Garth Illingworth (University of California, Santa Cruz) and his colleagues scoured the two different versions of the UDF: one taken in visible and near-infrared light with Hubble’s Advanced Camera for Surveys (ACS), and one taken in the infrared with the Near-Infrared Camera and Multi-Object Spectrometer (NICMOS). They found several candidate objects in the NICMOS image that do not appear in the ACS image. Illingworth thinks these are dwarf galaxies at redshifts of 7 to 8, meaning we see them as they existed only 650 to 800 million years after the Big Bang. These galaxies don't appear in the ACS deep field because cosmic expansion has redshifted their starlight out of the visible part of the spectrum. Presumably, dwarf galaxies formed relatively quickly after the Big Bang, perhaps when it was half a billion years old (redshift 10). They would have commenced reionization almost as soon as they started, and they finished their job a half billion years later.
The final team, led by James Rhoads and Sangeeta Malholtra (Space Telescope Science Institute), identified a pronounced cluster of dwarf galaxies at a redshift of 5.9. They noticed the initial clustering in the UDF, but they found even more cluster members with the 4.0-meter Blanco Telescope at the Cerro Tololo Inter-American Observatory in Chile. The discovery shows that galaxies began to cluster in sheets and voids very early in cosmic history. "This is the most distant structure of this type yet seen," says Rhoads. He and Malholtra argue that reionization must have happened at different times in different places, as regions with a high density of galaxies were reionized more quickly than low-density regions. "Reionization proceeds in a patchy fashion," said Rhoads. "Regions with more light burned off the fog earlier."
Despite the lack of consensus on whether these dwarf galaxies alone could reionize the universe, independent commentator Richard Ellis (Caltech) pointed to the remarkable agreement on what has been seen. Theorists, Ellis noted, have speculated about this era of cosmic dawn for decades. "We're moving out of era of theory into an era of observation," he said. "This is a milestone. The sequence of deep fields from Hubble and other telescopes have changed the way we do astronomy. We have many unsolved issues, but we have a clear path forward."

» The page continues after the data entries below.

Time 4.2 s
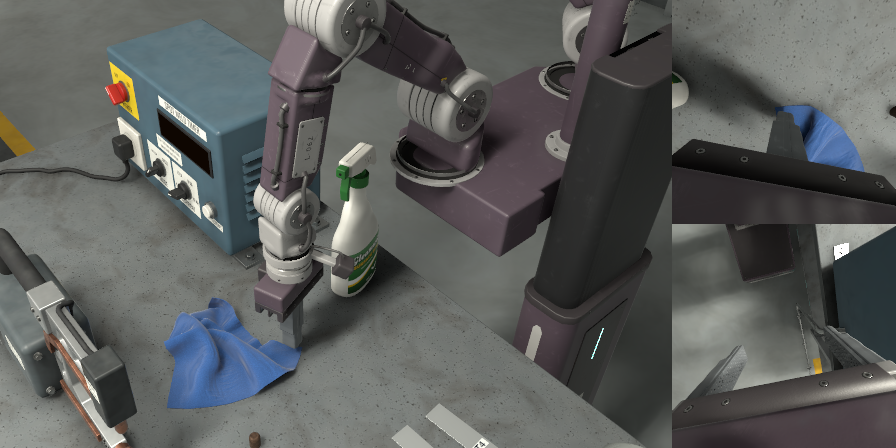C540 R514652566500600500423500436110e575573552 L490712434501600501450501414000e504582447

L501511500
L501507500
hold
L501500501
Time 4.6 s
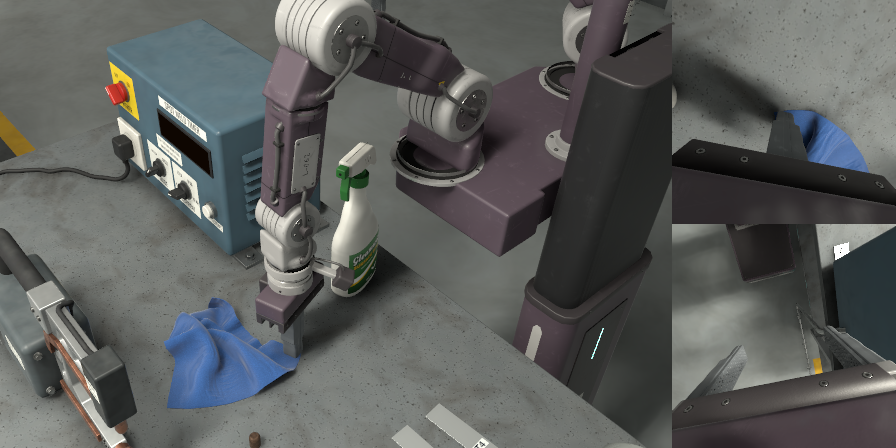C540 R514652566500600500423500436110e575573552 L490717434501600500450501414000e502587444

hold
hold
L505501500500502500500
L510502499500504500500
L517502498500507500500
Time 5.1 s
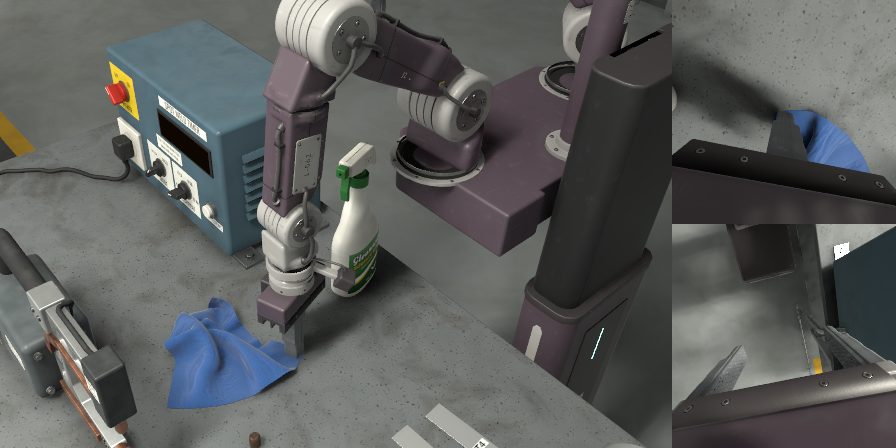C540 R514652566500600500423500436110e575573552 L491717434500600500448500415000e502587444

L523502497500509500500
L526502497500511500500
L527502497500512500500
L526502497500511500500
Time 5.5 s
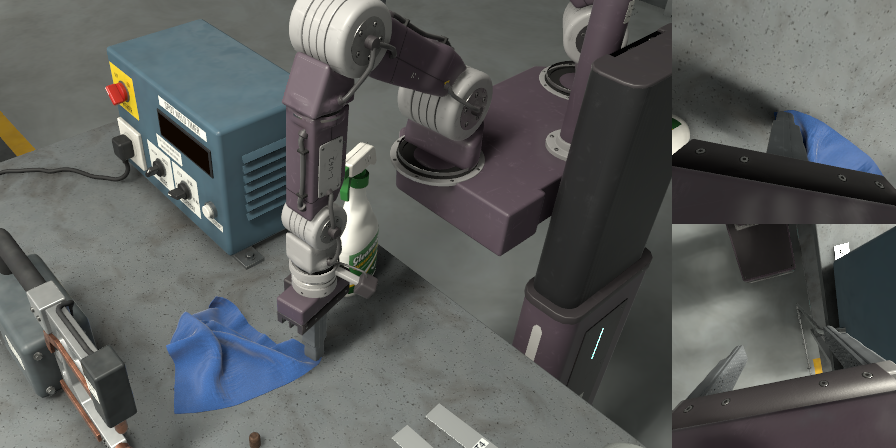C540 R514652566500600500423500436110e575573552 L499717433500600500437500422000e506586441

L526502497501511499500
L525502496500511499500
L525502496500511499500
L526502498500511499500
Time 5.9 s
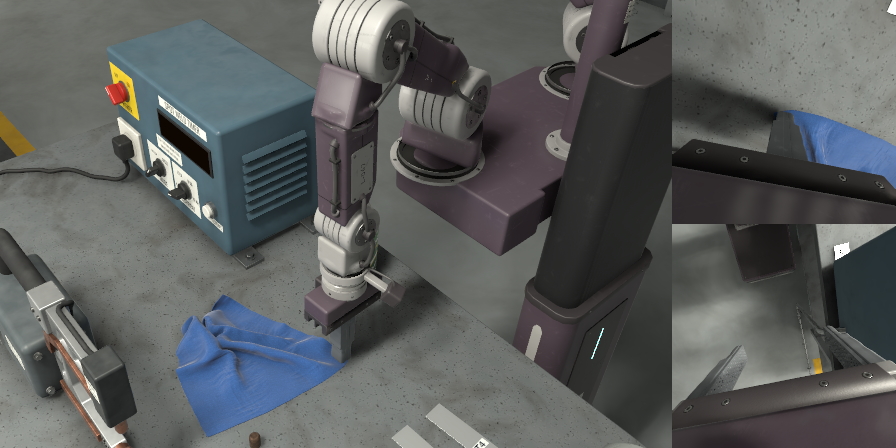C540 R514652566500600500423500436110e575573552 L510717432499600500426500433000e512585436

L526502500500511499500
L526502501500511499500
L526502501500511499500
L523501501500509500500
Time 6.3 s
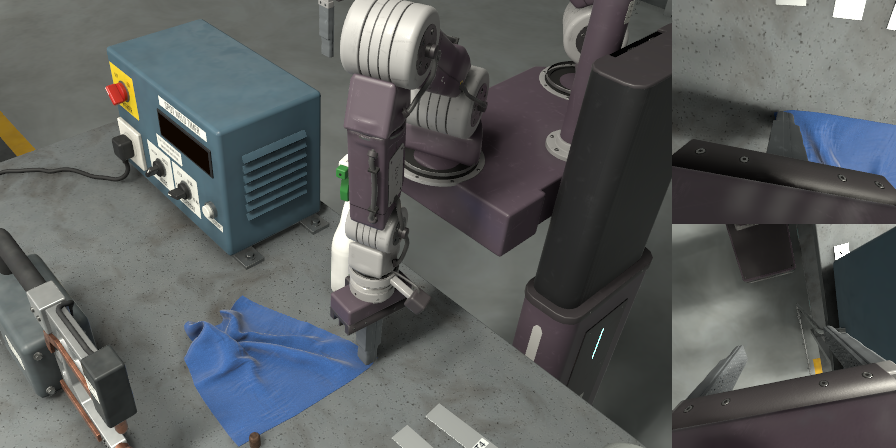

All the workshop participants stressed that current observations push right to the limits of current instrumentation. To understand the early universe and the amount various sources contributed to reionization, it will be critical to fly at least one more servicing mission to Hubble to install the new Wide Field Camera 3, an advanced infrared instrument that has already been built and that should see even farther back in space and time than ACS and NICMOS. To penetrate all the way back to the era when galaxies first began to assemble will require the completion of Hubble's successor: the James Webb Space Telescope, which is currently scheduled to launch in 2011.